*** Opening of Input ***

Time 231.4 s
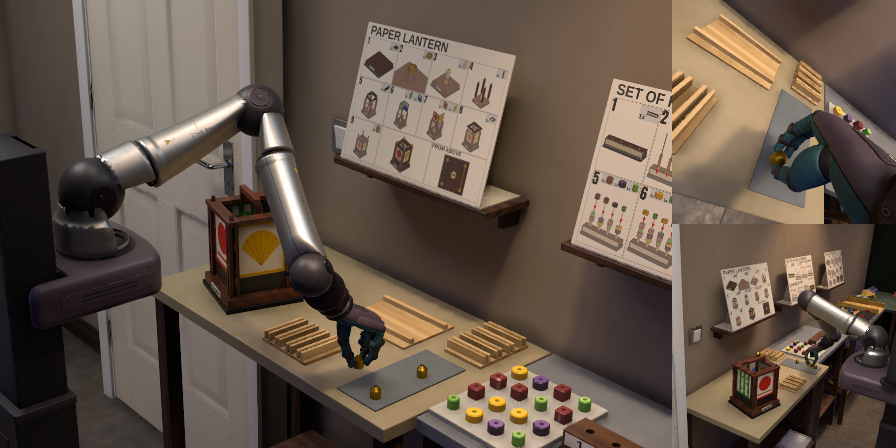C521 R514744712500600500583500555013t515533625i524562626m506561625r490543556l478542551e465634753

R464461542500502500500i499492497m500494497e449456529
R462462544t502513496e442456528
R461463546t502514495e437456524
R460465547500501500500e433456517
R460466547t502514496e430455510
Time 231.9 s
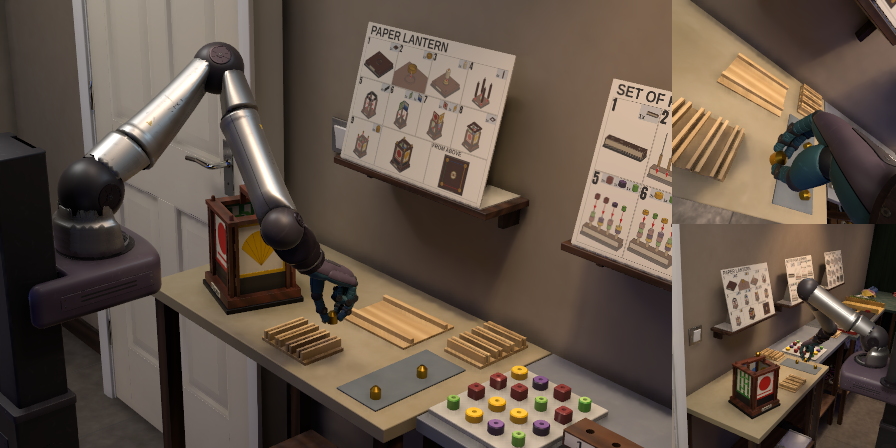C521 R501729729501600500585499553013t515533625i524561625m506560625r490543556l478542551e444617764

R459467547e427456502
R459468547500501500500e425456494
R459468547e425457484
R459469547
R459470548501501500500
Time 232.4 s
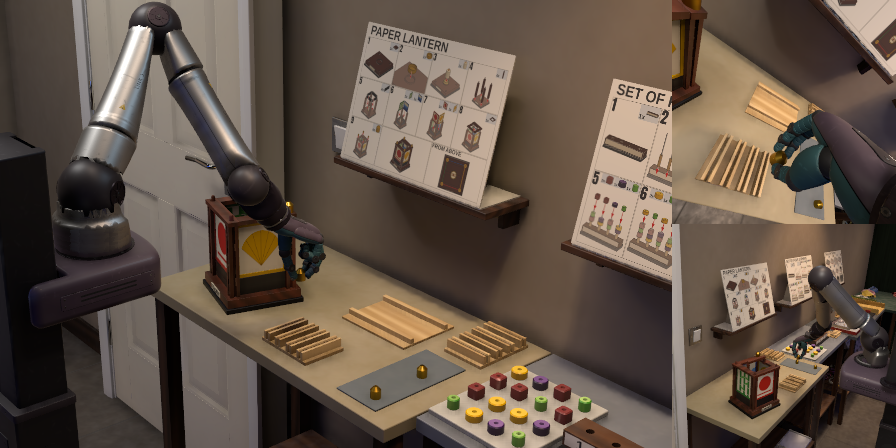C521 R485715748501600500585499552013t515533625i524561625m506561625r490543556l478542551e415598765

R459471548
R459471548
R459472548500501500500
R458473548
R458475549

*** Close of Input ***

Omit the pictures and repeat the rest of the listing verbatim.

Time 231.4 s
C521 R514744712500600500583500555013t515533625i524562626m506561625r490543556l478542551e465634753

R464461542500502500500i499492497m500494497e449456529
R462462544t502513496e442456528
R461463546t502514495e437456524
R460465547500501500500e433456517
R460466547t502514496e430455510
Time 231.9 s
C521 R501729729501600500585499553013t515533625i524561625m506560625r490543556l478542551e444617764

R459467547e427456502
R459468547500501500500e425456494
R459468547e425457484
R459469547
R459470548501501500500
Time 232.4 s
C521 R485715748501600500585499552013t515533625i524561625m506561625r490543556l478542551e415598765

R459471548
R459471548
R459472548500501500500
R458473548
R458475549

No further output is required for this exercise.